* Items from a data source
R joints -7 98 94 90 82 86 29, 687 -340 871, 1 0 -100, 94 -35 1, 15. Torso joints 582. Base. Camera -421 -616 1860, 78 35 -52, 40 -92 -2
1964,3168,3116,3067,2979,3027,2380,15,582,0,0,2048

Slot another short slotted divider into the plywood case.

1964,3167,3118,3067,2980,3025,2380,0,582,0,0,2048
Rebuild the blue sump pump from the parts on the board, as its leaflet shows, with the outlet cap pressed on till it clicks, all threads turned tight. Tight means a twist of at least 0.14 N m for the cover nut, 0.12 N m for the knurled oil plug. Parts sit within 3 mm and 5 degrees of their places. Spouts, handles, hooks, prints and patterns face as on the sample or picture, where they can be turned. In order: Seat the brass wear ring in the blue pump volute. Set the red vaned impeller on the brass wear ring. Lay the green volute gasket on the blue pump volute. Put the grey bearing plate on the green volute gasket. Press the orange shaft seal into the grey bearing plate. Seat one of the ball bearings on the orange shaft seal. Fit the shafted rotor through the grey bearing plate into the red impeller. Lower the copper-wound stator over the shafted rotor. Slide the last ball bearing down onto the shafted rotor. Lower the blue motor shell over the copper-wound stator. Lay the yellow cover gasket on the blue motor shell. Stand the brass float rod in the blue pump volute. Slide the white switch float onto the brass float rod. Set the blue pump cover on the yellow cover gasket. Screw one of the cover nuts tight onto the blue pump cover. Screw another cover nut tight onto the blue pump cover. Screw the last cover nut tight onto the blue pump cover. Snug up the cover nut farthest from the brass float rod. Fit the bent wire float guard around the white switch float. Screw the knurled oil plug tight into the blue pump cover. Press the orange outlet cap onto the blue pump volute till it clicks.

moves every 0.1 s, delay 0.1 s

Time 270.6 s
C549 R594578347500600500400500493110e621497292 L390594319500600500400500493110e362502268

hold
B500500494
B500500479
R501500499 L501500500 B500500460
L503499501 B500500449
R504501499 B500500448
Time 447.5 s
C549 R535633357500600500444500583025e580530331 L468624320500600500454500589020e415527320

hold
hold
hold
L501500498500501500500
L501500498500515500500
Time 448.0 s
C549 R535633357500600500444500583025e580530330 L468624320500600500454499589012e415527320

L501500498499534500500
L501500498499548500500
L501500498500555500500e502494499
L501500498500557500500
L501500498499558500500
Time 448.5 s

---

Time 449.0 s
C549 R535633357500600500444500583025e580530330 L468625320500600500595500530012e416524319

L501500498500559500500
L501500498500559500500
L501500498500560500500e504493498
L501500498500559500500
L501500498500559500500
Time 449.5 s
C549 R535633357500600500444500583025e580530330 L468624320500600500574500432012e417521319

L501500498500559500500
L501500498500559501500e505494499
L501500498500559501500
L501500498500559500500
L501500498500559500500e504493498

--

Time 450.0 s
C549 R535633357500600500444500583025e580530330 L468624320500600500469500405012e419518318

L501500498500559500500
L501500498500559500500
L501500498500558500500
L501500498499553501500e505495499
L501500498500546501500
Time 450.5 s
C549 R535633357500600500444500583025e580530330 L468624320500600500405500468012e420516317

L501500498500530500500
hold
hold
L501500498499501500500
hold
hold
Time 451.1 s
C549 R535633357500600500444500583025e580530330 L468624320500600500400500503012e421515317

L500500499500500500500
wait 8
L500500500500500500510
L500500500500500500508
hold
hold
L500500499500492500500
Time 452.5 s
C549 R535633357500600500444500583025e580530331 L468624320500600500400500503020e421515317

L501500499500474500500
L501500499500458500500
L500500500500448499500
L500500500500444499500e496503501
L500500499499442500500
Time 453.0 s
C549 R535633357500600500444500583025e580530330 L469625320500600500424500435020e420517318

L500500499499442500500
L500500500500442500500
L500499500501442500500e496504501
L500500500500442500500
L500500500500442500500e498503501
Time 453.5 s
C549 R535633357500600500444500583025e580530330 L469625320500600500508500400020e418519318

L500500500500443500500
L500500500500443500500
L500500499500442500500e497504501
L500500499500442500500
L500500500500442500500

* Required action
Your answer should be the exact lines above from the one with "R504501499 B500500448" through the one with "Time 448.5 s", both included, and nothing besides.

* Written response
R504501499 B500500448
Time 447.5 s
C549 R535633357500600500444500583025e580530331 L468624320500600500454500589020e415527320

hold
hold
hold
L501500498500501500500
L501500498500515500500
Time 448.0 s
C549 R535633357500600500444500583025e580530330 L468624320500600500454499589012e415527320

L501500498499534500500
L501500498499548500500
L501500498500555500500e502494499
L501500498500557500500
L501500498499558500500
Time 448.5 s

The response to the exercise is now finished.